Di pihak lain, anggapan bahwa Pancasila merupakan ideologi, baik dalam pengertian ideologi negara, atau ideologi bangsa masih dipertahankan oleh komentator lain. Pendapat mereka bukan merupakan tanggapan langsung terhadap pendapat yang menolak Pancasila sebagai ideologi. Ini terlihat pada pandangan Koentowijoyo (Kompas, 13 Juli 1999 ; 20 Februari 2001), Azyumardi Azra, Asvi Warman Adam dan Budiarto Danujaya (dalam Kompas 23 Juni 2004 ; 9 Juni 2004 ; 1 Juni 2004), James Dananjaya (Kompas, 28 Juni 2002), dan Asy’ari (Kompas, 12 Juni 2004). Patut dicatat bahwa pendapat yang bertolak belakang tentang Pancasila itu muncul sebagai bagian dari kekecewaan terhadap perkembangan Pancasila selama ini, yaitu terhadap interpretasi dan pelaksanaan Pancasila di bawah rezim-rezim pemerintah Indonesia sebelumnya. Dengan kata lain, kedua kubu yang memberikan penilaian berbeda tentang status Pancasila tersebut masing-masing meletakkan analisisnya dalam kerangka evaluasi terhadap perkembangan Pancasila seperti yang dipraktekkan pada jaman Orde Lama di bawah kekuasaan Soekarno dan Orde Baru di bawah kekuasaan Suharto.

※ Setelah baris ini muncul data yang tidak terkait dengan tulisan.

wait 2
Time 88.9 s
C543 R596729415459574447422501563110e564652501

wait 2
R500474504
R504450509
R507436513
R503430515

Tulisan ini akan menengahi perbedaan pendapat tersebut. Akan ditunjukkan bahwa memang ada kesalahan serius dalam cara pemerintah selama ini memahami ideologi, dan karena itu ada alasan untuk bersimpati dengan mereka yang menyarankan bahwa Pancasila tidak seharusnya dianggap sebagai ideologi. Tetapi, mereka yang mempertahankan pendapat bahwa Pancasila adalah ideologi juga memiliki pembenaran dan saya akan memberikan pembelaan terhadap posisi pandangan ini. Kedua pendapat yang saling bertentangan itu sebenarnya menyarankan hal yang sama, yaitu perlunya cara pandang baru terhadap Pancasila, dan saya mengusulkan pemisahan pengertian Pancasila sebagai doktrin yang komprehensif dari pengertian Pancasila sebagai konsepsi politis.

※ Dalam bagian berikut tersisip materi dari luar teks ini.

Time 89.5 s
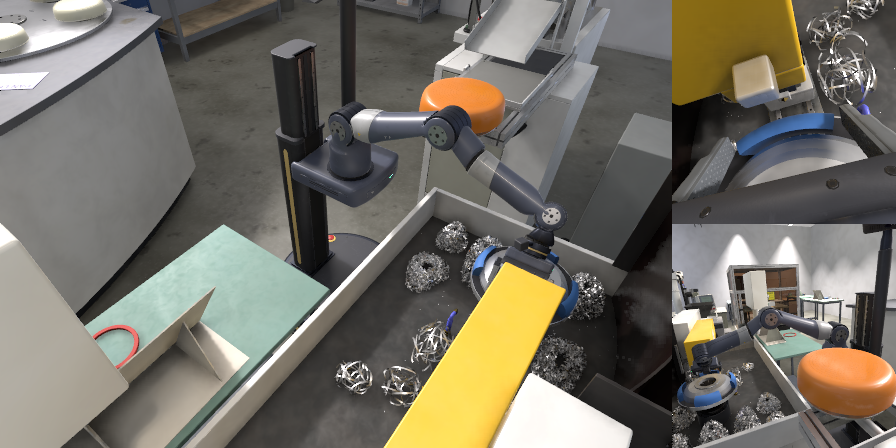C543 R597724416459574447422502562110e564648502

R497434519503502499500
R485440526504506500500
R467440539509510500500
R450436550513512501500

Pada bagian pertama akan dibahas ’Kesalahan Persepsi tentang Ideologi’ untuk menunjukkan kesalahapahaman pemerintah selama ini berkenaan dengan ideologi Pancasila. Pada bagian kedua, akan dibahas ‘Makna Ideologi dan Ideologi Pancasila’ untuk menjelaskan mengapa ideologi penting, dan mengapa Pancasila tetap dapat dianggap sebagai ideologi. Pada akhirnya, ’Cara pandang baru terhadap Pancasila’ akan diuraikan dengan membedakan pengertian Pancasila sebagai konsepsi politis dari pengertian Pancasila sebagai konsepsi kefilsafatan atau doktrin yang komprehensif.

Kesalahan Persepsi tentang Ideologi
Memang ada kesalahan serius dalam cara pemerintah selama ini memahami Pancasila.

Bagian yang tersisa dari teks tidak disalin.